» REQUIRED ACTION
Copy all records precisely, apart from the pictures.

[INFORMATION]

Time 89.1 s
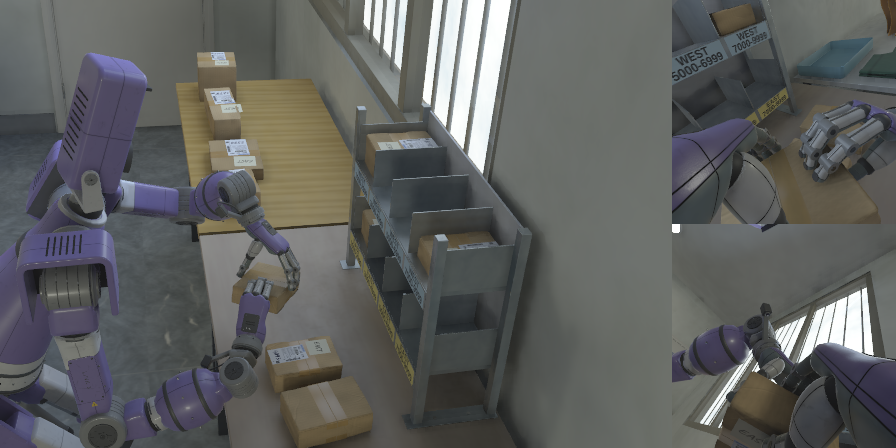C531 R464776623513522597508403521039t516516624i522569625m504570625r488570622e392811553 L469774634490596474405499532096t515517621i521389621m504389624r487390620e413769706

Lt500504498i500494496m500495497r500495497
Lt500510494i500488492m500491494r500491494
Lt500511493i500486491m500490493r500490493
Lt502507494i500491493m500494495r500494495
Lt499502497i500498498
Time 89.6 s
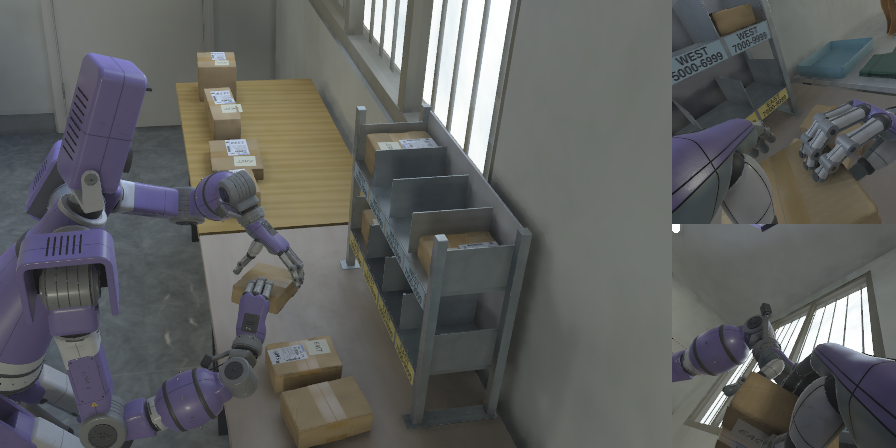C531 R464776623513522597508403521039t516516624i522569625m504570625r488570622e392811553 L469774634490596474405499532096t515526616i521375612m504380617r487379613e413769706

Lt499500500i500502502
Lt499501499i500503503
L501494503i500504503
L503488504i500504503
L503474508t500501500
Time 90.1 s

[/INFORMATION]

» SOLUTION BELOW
Time 89.1 s
C531 R464776623513522597508403521039t516516624i522569625m504570625r488570622e392811553 L469774634490596474405499532096t515517621i521389621m504389624r487390620e413769706

Lt500504498i500494496m500495497r500495497
Lt500510494i500488492m500491494r500491494
Lt500511493i500486491m500490493r500490493
Lt502507494i500491493m500494495r500494495
Lt499502497i500498498
Time 89.6 s
C531 R464776623513522597508403521039t516516624i522569625m504570625r488570622e392811553 L469774634490596474405499532096t515526616i521375612m504380617r487379613e413769706

Lt499500500i500502502
Lt499501499i500503503
L501494503i500504503
L503488504i500504503
L503474508t500501500
Time 90.1 s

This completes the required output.